THE TRIAL COURT ERRED IN ADMITTING INADMISSIBLE HEARSAY TESTIMONY RELATIVE TO DEFENDANT'S IDENTITY.The testimony to which Williams objects is contained in the following colloquy:
A. * * * When I came back, you know, I found out the name. I called back on the phone. I left a message for Ritchey that I know this boy. His name is Peanut. That's what they call him in the neighborhood.
Q. How did you find out his name was peanut?
A. Somebody told me.
[Defense Counsel]: Objection
THE COURT: I think the identity would be permissible.
[Defense Counsel]: Hearsay, Your Honor.
THE COURT: Well, for identification purposes, it would meet the exception to the hearsay rule. You may proceed. Overruled.Q. You called Detective Ritchey and said his name is Peanut, is that right?
A. Yes.
Williams does not assert error in regard to Niffa's description of her call to Detective Ritchey. Rather, he objects to the testimony about what one of her customers told her. Evid.R. 801(C) defines "hearsay" as "a statement, other than one made by the declarant while testifying at the trial or hearing, offered in evidence to prove the truth of the matter asserted." Williams contends that the statement made by the customer was just such an out-of-court statement.
We agree that Niffa's testimony referred to the out-of-court statement of one of her customers. She herself had been unable to recall the name of the young man who robbed her. When she asked people who came into the Drive-Thru, one eventually informed her of the young man's nickname. The essence of the customer's statement appears to have been: "The young man that you are describing is known as Peanut."
Nevertheless, an out of court statement is only hearsay if it is entered for the truth of the matter asserted.
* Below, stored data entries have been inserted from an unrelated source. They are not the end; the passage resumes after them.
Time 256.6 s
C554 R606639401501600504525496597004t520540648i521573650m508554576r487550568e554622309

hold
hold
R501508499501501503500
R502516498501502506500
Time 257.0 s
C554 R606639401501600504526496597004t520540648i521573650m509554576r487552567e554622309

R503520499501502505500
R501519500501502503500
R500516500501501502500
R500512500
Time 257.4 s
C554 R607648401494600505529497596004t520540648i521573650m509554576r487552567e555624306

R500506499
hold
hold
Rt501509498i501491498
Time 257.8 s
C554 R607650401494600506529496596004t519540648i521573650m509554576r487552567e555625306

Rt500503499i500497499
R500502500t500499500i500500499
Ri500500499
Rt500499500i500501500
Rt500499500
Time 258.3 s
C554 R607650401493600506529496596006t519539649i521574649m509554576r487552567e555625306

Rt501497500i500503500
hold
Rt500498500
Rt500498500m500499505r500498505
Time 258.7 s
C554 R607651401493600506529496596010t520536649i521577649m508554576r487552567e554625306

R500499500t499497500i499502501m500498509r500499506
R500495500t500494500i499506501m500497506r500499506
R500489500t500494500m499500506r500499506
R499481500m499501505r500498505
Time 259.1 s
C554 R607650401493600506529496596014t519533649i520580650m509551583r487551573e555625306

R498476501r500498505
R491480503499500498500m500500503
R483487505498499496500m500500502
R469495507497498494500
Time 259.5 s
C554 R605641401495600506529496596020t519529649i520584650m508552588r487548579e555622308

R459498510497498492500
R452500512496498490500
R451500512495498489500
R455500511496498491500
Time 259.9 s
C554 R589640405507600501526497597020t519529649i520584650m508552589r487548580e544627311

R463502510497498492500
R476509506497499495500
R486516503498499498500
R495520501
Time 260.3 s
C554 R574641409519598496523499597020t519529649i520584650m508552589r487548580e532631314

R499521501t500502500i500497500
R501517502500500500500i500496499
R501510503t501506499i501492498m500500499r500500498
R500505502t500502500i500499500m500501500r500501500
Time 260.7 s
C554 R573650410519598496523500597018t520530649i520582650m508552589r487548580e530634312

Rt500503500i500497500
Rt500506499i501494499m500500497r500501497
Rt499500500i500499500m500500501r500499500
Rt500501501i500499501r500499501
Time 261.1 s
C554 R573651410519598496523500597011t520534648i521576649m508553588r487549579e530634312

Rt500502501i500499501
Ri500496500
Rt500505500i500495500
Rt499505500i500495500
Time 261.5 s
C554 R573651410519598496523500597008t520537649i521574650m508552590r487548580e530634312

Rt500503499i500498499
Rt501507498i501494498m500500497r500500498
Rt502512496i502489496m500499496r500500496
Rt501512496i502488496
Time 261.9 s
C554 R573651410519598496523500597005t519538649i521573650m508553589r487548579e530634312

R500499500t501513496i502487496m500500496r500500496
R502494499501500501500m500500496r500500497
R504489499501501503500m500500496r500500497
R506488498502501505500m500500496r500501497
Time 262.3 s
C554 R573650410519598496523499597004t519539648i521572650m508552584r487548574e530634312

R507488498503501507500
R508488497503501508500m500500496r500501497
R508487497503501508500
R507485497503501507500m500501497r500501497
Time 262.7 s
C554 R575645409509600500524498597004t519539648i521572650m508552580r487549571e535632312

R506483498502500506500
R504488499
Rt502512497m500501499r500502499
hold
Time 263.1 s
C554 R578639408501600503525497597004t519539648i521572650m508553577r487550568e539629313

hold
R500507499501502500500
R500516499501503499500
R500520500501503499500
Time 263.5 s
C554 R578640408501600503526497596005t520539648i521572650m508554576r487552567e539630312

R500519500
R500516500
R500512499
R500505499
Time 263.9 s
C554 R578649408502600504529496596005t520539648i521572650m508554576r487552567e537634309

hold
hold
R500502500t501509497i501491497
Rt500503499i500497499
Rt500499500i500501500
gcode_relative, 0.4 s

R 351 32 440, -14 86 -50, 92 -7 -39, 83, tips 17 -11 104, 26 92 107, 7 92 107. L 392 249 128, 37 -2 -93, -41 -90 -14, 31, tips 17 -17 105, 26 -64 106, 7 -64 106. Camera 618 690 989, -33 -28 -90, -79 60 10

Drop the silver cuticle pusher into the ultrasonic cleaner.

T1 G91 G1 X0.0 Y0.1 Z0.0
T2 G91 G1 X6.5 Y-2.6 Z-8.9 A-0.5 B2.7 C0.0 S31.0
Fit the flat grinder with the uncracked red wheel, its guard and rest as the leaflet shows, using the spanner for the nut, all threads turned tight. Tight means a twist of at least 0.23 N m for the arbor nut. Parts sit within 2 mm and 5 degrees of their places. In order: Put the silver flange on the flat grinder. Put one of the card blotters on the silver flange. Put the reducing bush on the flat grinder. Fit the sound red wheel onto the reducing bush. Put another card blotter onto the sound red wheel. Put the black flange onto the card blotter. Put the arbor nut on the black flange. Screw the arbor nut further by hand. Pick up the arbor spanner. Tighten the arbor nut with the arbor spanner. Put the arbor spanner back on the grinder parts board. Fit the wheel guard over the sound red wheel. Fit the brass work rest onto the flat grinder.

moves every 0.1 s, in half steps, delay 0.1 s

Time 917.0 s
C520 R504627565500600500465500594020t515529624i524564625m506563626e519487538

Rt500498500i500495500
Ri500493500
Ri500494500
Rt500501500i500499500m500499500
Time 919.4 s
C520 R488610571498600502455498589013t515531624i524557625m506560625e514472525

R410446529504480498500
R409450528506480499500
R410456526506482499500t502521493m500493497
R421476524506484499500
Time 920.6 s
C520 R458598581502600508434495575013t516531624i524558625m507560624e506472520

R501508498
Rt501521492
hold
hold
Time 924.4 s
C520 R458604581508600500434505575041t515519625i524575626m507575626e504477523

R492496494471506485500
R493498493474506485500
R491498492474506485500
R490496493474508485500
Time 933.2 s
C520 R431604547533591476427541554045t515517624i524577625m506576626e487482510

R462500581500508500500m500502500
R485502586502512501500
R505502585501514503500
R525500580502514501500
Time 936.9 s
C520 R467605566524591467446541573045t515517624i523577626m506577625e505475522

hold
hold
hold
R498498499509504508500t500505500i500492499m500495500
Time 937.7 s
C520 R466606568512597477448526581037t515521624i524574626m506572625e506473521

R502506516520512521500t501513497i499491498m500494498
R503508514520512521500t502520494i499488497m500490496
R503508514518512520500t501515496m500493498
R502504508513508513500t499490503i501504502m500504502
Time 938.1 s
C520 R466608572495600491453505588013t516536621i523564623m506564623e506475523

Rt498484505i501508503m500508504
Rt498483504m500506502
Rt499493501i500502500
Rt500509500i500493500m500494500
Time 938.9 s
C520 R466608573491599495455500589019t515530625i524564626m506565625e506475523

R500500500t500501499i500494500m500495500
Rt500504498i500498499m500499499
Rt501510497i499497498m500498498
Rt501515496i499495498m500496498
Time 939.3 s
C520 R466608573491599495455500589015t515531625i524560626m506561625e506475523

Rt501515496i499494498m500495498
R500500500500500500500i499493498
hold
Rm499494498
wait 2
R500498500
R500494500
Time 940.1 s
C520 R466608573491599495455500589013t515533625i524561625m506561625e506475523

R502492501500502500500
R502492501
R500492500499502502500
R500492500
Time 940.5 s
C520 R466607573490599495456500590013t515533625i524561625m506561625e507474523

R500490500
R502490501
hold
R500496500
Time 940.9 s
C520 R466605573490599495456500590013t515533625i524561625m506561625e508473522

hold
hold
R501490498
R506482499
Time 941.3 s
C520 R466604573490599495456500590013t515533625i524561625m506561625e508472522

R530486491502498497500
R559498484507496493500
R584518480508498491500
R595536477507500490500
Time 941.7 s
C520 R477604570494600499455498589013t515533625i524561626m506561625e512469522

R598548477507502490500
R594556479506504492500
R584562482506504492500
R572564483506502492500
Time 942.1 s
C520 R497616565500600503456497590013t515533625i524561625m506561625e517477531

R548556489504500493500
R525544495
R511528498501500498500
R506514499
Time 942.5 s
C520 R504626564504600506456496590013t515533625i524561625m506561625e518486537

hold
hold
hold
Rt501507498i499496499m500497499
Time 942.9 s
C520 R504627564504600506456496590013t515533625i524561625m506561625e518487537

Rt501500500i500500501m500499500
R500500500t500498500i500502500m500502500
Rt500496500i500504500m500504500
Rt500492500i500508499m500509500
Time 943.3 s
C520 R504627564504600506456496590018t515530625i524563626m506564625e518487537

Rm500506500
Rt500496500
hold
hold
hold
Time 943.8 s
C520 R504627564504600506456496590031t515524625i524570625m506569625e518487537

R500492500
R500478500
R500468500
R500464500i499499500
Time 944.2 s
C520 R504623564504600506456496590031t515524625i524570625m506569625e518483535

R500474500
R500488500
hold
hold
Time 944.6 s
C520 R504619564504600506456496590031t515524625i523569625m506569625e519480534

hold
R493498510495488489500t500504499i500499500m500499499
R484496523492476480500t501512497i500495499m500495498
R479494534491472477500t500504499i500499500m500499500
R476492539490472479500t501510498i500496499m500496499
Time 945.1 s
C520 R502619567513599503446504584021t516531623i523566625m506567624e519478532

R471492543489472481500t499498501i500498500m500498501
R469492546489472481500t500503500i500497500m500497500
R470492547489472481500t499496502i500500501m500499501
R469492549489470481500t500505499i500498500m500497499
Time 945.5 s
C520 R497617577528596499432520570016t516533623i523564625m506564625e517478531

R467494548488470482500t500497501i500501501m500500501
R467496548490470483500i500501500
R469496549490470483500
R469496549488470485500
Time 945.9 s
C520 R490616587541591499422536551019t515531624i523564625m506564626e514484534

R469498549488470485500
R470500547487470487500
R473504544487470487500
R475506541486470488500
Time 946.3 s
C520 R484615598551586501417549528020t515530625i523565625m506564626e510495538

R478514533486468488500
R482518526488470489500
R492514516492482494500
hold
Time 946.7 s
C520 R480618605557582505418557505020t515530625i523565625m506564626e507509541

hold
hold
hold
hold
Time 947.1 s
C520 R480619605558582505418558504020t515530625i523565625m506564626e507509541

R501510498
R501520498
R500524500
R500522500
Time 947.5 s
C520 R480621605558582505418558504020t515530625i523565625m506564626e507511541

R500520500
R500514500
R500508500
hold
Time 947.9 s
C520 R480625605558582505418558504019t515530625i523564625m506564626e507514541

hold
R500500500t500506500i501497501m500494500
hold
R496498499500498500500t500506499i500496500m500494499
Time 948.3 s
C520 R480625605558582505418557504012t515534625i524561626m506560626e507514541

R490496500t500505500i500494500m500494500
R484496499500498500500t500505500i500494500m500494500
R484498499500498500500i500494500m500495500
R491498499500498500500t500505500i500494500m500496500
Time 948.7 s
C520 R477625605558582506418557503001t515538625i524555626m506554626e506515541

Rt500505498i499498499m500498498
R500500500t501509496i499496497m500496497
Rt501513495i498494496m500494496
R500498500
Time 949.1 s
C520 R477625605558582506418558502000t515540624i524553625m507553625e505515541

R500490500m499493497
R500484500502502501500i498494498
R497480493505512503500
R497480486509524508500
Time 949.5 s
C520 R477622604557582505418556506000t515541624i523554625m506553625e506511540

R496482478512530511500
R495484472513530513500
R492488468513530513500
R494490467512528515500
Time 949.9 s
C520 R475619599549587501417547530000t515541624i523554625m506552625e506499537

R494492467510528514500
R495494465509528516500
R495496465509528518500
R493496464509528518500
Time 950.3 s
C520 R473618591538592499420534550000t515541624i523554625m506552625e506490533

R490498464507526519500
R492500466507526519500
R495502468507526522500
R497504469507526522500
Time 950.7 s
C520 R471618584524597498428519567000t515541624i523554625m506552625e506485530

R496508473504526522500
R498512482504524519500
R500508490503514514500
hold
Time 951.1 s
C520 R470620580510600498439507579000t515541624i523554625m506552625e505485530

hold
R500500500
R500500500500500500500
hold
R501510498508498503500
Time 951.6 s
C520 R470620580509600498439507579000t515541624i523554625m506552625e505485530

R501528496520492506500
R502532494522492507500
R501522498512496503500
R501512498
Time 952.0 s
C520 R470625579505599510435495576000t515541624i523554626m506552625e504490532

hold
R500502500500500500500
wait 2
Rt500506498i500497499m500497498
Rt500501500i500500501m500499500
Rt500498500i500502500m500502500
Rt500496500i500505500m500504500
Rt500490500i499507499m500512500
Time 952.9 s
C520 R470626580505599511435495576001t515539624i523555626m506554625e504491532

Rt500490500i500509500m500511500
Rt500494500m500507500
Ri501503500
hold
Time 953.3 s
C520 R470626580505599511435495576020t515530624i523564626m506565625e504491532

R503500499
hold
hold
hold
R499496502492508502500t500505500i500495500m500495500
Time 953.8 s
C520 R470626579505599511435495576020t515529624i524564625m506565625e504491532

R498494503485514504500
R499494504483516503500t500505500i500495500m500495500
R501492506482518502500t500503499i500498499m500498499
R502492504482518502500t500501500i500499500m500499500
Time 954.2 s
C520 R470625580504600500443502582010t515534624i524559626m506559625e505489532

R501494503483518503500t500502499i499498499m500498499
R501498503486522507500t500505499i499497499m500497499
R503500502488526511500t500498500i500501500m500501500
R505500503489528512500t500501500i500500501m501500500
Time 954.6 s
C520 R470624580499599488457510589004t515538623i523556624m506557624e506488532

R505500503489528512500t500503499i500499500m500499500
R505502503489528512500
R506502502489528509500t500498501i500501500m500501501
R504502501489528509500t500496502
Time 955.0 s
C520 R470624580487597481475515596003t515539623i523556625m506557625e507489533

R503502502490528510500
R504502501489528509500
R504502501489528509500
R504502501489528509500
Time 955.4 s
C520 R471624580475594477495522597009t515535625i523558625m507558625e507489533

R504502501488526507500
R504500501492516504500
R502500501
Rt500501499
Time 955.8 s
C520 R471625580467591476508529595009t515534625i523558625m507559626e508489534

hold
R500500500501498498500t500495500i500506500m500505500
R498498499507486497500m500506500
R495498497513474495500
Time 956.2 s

In this instance, it is clear that this statement was not entered for its truth. Whether the customer's statement was true — i.e. whether someone named Peanut fit Niffa's description of the robber — had little bearing on whether Williams was guilty of the crime. The response, however, was important in explaining how Detective Ritchey was able to put together a photographic array that included Williams' picture. Thus, the purpose of this evidence was to establish a foundation that explained the course of the police investigation. "Where statements are offered to explain an officer's conduct while investigating a crime, such statements are not hearsay." State v. Blevins (1987),
In Blevins, the court of appeals recognized that this kind of foundational evidence may still be subject to exclusion if, in addition to explaining the course of the investigation, the statement also implicates the defendant in criminal wrongdoing.
Because we find that the out-of-court statement in question was not offered for the truth of the matter asserted, we find it was not hearsay and, therefore, not improperly admitted. Accordingly, appellant's third assignment of error is overruled. Having overruled all three of appellant's assignments of error, we affirm the judgment of the trial court.
Judgment affirmed.
KERNS, J., and MILLIGAN, J., concur.
(Hon. Joseph D. Kerns, Retired from the Court of Appeals, Second Appellate District and Hon. John R. Milligan, Retired from the Court of Appeals, Fifth Appellate District, Sitting by Assignment of the Chief Justice of the Supreme Court of Ohio).